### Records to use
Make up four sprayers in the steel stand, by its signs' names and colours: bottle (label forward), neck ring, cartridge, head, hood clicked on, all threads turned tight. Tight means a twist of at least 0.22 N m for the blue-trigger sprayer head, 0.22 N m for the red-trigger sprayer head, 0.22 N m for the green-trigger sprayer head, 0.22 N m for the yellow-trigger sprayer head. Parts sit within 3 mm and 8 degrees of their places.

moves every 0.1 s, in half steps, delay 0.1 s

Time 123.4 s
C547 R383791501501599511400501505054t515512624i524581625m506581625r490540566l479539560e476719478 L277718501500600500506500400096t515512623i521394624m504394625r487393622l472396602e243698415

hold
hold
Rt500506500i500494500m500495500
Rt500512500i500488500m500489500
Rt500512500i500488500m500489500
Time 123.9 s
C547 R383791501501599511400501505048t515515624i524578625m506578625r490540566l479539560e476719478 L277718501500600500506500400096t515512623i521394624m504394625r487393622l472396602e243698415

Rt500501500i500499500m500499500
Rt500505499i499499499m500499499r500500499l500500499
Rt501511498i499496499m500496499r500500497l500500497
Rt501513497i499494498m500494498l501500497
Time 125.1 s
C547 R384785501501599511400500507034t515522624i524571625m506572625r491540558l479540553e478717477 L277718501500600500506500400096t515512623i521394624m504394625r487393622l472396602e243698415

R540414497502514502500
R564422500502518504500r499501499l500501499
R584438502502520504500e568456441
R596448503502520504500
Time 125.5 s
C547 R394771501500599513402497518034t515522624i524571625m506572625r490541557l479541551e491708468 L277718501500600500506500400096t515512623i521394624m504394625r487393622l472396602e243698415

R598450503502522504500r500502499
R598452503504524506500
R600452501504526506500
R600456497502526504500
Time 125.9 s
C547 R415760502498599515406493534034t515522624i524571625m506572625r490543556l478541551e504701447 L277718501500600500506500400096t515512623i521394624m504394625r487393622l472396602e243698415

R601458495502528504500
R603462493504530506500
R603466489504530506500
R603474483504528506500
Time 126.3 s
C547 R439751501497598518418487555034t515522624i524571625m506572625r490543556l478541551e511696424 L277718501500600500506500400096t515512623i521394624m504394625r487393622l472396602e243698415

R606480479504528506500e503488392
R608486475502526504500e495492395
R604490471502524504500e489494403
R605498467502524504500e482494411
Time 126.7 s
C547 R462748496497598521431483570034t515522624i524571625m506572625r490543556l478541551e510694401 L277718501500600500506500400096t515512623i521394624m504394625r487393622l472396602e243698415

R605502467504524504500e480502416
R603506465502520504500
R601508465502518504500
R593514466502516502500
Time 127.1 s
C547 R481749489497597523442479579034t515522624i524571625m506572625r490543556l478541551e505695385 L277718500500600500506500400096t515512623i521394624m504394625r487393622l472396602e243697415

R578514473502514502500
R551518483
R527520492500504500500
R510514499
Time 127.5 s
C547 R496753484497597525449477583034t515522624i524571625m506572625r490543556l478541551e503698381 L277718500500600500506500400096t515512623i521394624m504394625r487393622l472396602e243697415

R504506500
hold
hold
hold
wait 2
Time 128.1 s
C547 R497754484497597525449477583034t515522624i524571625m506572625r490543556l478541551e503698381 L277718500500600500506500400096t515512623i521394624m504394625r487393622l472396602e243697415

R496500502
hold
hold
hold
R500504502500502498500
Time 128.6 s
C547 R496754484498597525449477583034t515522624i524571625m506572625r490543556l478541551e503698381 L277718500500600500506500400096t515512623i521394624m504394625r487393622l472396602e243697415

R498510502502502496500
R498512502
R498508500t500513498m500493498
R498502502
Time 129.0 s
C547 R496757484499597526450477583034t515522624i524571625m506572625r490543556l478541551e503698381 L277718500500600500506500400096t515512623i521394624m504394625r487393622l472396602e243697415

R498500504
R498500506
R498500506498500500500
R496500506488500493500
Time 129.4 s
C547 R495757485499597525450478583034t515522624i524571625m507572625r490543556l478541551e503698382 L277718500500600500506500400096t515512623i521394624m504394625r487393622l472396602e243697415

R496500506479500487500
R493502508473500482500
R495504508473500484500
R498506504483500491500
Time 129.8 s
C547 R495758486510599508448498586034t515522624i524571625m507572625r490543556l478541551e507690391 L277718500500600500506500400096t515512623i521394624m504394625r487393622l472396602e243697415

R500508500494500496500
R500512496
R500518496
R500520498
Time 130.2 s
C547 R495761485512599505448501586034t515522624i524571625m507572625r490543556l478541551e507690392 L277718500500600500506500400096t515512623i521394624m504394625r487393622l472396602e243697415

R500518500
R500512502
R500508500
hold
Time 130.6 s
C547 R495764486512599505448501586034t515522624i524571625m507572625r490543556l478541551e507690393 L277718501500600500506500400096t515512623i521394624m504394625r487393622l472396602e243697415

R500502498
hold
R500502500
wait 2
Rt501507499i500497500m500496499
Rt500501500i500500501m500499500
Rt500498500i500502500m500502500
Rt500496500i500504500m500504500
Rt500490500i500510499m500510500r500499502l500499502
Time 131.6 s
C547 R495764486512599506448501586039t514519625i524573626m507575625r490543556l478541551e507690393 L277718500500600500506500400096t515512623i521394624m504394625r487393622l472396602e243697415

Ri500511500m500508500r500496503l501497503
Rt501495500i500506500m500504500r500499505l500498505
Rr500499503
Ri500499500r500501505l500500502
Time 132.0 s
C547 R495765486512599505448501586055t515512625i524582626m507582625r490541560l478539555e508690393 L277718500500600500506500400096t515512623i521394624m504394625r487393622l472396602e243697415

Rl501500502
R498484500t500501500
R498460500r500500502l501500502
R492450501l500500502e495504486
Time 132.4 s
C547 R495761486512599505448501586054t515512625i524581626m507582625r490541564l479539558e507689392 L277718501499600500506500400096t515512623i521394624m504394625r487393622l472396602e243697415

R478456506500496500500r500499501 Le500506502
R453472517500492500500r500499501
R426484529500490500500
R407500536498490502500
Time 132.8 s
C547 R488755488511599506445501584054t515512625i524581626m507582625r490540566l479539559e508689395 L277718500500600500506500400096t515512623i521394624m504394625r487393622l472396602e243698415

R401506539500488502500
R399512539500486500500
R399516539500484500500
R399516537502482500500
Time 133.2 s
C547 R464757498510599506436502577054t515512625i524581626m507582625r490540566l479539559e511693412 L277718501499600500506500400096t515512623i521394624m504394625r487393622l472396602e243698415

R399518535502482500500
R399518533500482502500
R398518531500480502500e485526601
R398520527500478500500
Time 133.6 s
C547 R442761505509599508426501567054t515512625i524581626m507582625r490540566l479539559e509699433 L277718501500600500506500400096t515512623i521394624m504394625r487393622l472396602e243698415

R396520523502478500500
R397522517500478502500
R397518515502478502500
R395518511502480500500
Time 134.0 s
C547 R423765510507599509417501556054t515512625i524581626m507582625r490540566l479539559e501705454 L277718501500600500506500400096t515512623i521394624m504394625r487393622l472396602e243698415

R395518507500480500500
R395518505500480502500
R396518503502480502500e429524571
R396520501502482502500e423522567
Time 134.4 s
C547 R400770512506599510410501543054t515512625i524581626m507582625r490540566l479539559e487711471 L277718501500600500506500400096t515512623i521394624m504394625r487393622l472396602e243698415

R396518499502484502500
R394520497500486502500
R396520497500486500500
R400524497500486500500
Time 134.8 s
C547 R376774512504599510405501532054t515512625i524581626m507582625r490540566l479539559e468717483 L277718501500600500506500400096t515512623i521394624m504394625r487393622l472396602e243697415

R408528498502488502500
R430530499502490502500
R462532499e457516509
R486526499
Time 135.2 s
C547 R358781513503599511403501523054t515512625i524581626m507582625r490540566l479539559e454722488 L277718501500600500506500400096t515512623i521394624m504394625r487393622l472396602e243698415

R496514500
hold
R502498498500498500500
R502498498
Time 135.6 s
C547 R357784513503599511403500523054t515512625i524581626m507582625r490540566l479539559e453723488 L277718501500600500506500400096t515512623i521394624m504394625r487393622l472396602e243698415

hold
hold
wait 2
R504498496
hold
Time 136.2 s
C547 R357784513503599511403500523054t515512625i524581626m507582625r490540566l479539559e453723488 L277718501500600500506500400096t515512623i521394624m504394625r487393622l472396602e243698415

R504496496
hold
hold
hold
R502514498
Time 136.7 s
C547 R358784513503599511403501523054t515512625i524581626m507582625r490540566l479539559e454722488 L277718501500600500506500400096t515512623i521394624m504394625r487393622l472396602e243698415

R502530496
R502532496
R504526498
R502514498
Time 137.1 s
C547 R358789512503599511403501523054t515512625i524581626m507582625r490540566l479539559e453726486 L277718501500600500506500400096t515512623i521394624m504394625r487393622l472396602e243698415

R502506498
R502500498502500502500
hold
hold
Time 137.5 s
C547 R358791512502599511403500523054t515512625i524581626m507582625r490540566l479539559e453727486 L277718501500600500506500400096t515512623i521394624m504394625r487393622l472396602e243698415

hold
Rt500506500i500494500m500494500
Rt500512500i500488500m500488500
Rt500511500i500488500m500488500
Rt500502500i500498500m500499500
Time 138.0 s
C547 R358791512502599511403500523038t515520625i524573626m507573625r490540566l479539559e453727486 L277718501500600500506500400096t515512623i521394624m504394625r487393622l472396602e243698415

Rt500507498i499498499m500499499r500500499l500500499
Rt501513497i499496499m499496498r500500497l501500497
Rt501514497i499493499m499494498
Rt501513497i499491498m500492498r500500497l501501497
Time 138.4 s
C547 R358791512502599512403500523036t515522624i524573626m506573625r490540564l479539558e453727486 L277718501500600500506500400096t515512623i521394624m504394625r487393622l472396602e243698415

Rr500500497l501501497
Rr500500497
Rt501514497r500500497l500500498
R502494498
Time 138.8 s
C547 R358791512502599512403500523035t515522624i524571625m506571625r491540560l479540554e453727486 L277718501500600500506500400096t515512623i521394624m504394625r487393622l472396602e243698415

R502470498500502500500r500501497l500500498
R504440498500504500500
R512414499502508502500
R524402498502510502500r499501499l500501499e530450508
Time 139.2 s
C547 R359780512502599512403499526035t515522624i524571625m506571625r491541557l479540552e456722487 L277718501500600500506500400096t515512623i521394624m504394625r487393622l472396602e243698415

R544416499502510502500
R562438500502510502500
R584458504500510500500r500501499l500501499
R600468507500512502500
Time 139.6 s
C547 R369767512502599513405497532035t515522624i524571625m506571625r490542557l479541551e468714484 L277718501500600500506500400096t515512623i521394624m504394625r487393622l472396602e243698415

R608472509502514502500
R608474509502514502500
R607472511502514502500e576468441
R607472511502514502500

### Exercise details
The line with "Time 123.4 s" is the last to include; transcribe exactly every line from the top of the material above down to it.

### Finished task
Make up four sprayers in the steel stand, by its signs' names and colours: bottle (label forward), neck ring, cartridge, head, hood clicked on, all threads turned tight. Tight means a twist of at least 0.22 N m for the blue-trigger sprayer head, 0.22 N m for the red-trigger sprayer head, 0.22 N m for the green-trigger sprayer head, 0.22 N m for the yellow-trigger sprayer head. Parts sit within 3 mm and 8 degrees of their places.

moves every 0.1 s, in half steps, delay 0.1 s

Time 123.4 s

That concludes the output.